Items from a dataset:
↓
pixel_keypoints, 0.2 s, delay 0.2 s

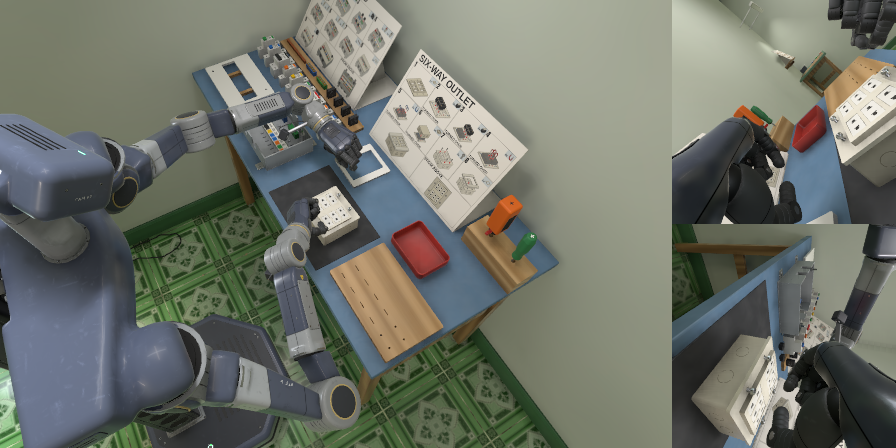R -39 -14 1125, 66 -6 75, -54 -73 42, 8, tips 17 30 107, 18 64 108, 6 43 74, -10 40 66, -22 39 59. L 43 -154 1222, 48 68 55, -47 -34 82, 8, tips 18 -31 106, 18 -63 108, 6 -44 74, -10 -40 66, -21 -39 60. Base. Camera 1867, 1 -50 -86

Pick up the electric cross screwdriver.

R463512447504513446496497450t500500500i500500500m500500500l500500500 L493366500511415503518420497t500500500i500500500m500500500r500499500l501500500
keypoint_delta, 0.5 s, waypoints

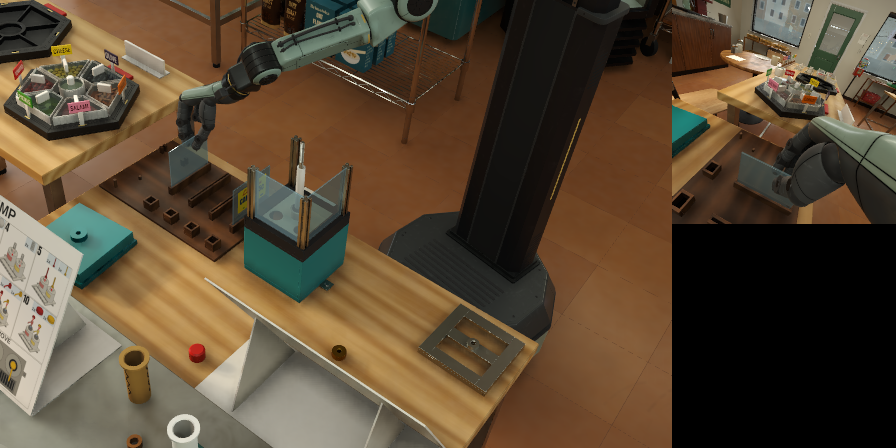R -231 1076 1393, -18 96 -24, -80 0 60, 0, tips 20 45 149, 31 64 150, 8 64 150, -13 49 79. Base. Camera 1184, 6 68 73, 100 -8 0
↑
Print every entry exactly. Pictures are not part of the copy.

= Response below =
pixel_keypoints, 0.2 s, delay 0.2 s

R -39 -14 1125, 66 -6 75, -54 -73 42, 8, tips 17 30 107, 18 64 108, 6 43 74, -10 40 66, -22 39 59. L 43 -154 1222, 48 68 55, -47 -34 82, 8, tips 18 -31 106, 18 -63 108, 6 -44 74, -10 -40 66, -21 -39 60. Base. Camera 1867, 1 -50 -86

Pick up the electric cross screwdriver.

R463512447504513446496497450t500500500i500500500m500500500l500500500 L493366500511415503518420497t500500500i500500500m500500500r500499500l501500500
keypoint_delta, 0.5 s, waypoints

R -231 1076 1393, -18 96 -24, -80 0 60, 0, tips 20 45 149, 31 64 150, 8 64 150, -13 49 79. Base. Camera 1184, 6 68 73, 100 -8 0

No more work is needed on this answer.